Further, both Aucoin and Broxterman pointed out the price point of the course—$120—adds to their suspicions of the course being a lead magnet.

“I think they’ve priced it much lower than the rest of the nutrition certifications currently in the industry—(often) $1000-$2000 per person—because it’s not actually about selling the CrossFit Nutrition course. It’s a lead magnet to get people hyped and locked into the CrossFit Health, CrossFit Precision Care (and) Wild Health monthly subscription, which is why they’re willing to lose money on the front end to make money on the back end. This is just my educated guess,” Broxterman said. 

There are more than enough clients to go around that we can all play a role.

Jennifer Broxterman

Root added: “For what it’s worth, I think smart coaches and companies will begin to branch out from the CrossFit space. That’s what Alex (Parker) and I have done with Tactic (Functional Nutrition) and while we still get many of our clients from the CrossFit space, about 30 to 40 percent come from endurance and mountain sports now.

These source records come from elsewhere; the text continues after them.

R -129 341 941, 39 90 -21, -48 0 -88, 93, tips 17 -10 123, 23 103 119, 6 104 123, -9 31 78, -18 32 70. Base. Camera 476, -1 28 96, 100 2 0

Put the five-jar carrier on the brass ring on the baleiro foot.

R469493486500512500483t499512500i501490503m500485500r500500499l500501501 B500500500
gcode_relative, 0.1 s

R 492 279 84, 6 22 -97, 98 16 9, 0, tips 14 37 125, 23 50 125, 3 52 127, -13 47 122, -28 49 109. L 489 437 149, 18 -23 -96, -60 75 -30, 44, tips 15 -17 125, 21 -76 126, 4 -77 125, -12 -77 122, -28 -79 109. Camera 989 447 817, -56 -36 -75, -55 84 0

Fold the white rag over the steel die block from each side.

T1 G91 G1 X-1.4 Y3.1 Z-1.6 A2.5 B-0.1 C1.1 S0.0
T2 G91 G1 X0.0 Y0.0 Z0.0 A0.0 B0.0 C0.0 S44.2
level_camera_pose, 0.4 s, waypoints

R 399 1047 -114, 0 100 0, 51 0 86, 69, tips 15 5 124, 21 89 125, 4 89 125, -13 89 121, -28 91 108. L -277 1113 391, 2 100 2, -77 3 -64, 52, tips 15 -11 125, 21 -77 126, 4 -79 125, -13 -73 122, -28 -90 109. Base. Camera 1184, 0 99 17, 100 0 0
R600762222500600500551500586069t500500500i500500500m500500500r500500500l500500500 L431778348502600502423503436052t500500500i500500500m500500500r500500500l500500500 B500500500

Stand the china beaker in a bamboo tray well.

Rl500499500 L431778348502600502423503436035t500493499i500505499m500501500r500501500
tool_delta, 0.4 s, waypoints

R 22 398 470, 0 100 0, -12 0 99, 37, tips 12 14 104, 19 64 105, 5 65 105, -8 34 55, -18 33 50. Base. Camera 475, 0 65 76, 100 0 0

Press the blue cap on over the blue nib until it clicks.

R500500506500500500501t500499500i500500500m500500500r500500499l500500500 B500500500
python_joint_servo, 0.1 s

It’s a way to hedge our bets because CrossFit (the organization) is and always has been a wild card.”

CrossFit Speaks

A spokesperson from CrossFit told the Morning Chalk Up that the Nutrition course was not created with the intention of creating a database to funnel potential clients either to a CrossFit Health coach or to local affiliates who offer nutrition coaching. 

“The course is designed for education, not data collection or marketing,” the spokesperson said, adding that they hope the course “will provide CrossFit coaches and affiliate owners another tool to educate their athletes on CrossFit’s Nutrition recommendations and be a resource that affiliates can leverage in their efforts to get people to eat better.”

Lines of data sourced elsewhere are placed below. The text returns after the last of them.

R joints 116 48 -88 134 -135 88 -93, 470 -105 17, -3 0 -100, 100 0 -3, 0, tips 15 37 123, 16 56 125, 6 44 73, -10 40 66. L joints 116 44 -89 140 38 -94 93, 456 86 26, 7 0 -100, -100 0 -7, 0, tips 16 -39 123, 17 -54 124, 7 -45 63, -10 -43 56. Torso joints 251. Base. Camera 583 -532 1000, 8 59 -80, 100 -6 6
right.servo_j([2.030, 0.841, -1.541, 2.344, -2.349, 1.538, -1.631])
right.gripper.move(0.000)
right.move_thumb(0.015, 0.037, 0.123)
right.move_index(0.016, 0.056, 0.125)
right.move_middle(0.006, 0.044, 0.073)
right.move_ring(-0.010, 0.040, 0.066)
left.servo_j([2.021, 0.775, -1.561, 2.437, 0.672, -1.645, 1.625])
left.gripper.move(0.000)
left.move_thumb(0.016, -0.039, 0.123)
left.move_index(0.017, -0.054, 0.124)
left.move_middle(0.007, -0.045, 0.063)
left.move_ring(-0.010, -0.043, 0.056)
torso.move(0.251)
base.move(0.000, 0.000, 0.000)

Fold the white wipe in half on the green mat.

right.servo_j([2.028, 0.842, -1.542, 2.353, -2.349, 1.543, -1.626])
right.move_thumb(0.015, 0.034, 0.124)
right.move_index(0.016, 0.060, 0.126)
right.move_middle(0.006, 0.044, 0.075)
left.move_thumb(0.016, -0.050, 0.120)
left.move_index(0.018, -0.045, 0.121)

About why CrossFit created the course, the spokesperson explained it was “because, according to coach survey results, nutrition education is something our community would like to see more of from CrossFit.”

They added: “We know there are some affiliates who have very strong nutritional programs that have been helping their athletes thrive and improve performance for years, and this is by no means a substitute for that nor promoted as such. We also know there are even more affiliates that don’t have such programs and could benefit from having a trusted place to either refer members or get more educated themselves so they can bring what they learn back to their community.”

What Should Affiliates do?

Aucoin suggests affiliates that offer various habit-based nutrition coaching, such as HSN Nutrition, should use the release of both Precision Care’s CrossFit Health Coaches and the CrossFit Nutrition Course to their advantage.

“The fact that CrossFit Headquarters is promoting habit-based coaching is now going to give you authority because you already offer this service inside your affiliate,” Aucoin wrote on her blog, adding that affiliate owners should use this as an opportunity to promote their nutrition programs now “more than ever.”

She added: “If I were a gym owner who didn’t offer nutrition and didn’t want to offer nutrition, I would be asking for a kickback if my members signed up for health coaching and nutrition coaching through CrossFit Precision Care.”